A macroencapsulation device that addresses encapsulation's classic weakness — oxygen starvation — by building in a refillable oxygen tank that is topped up daily. In a Phase 1 trial, implanted human islets survived for months behind the membrane with no immunosuppression, but insulin output was too low to affect blood sugar, exposing how hard it is to keep enough cells alive in a capsule.
The scorecard
Implantation successfully prevented immunization and rejection of allogeneic islets without any immunosuppressive therapy — the membrane provided real local immune isolation.[1]
Only minute levels of circulating C-peptide were seen, with no impact on metabolic control; the device came nowhere near reducing insulin needs.[1]

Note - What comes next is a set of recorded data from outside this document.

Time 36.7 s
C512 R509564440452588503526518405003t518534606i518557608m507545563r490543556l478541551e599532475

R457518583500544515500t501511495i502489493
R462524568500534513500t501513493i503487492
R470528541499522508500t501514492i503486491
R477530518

Islets survived for several months behind the membrane, but fibrosis with immune cells formed around the capsule and recovered devices showed blunted insulin response and amyloid formation.[1]
The device is retrievable, but it is a bulky surgical implant whose oxygen port must be refilled with gas daily, adding a substantial maintenance burden.[1]
Demonstrated only in a small Phase 1 cohort of adults with long-standing type 1 diabetes; the device footprint and daily oxygen refills would constrain broad use.[2]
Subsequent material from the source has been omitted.